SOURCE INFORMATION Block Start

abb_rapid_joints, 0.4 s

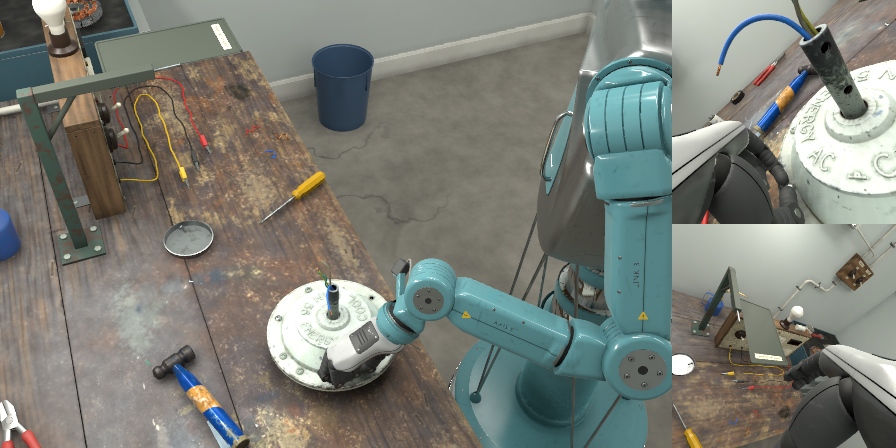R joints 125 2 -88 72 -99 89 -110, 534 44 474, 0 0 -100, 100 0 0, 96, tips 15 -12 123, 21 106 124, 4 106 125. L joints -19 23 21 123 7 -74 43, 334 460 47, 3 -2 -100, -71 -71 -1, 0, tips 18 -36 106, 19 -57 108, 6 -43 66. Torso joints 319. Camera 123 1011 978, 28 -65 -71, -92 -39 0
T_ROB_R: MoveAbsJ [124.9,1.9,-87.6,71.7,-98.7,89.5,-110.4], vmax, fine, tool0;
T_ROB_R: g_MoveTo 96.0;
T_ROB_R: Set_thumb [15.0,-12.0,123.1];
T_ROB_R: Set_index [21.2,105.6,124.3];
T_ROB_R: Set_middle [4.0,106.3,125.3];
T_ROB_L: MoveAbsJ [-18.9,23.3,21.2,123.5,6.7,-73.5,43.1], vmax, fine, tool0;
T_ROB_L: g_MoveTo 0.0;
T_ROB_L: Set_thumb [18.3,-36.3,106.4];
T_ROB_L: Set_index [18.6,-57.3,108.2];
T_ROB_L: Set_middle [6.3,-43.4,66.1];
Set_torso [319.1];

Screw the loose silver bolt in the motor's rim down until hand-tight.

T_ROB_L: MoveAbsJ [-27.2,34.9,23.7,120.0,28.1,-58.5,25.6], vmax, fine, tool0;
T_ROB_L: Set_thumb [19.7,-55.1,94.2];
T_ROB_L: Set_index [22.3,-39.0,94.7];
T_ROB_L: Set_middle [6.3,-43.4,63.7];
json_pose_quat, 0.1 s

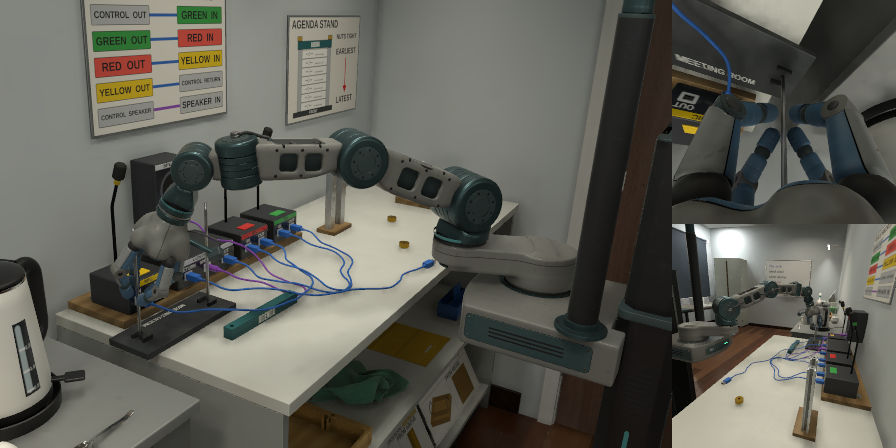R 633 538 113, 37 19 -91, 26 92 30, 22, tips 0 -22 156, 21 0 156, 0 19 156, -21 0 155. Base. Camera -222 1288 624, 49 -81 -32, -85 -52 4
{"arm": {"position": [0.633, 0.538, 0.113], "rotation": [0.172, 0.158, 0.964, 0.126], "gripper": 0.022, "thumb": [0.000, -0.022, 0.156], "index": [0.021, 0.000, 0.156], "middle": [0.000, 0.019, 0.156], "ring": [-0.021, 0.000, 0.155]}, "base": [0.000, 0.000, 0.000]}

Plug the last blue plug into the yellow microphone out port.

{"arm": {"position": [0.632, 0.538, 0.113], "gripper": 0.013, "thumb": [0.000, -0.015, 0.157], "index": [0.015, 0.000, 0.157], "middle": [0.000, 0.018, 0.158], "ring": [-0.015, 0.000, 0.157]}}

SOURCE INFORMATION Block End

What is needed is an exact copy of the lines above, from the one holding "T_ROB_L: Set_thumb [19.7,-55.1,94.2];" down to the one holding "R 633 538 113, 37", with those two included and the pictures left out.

T_ROB_L: Set_thumb [19.7,-55.1,94.2];
T_ROB_L: Set_index [22.3,-39.0,94.7];
T_ROB_L: Set_middle [6.3,-43.4,63.7];
json_pose_quat, 0.1 s

R 633 538 113, 37 19 -91, 26 92 30, 22, tips 0 -22 156, 21 0 156, 0 19 156, -21 0 155. Base. Camera -222 1288 624, 49 -81 -32, -85 -52 4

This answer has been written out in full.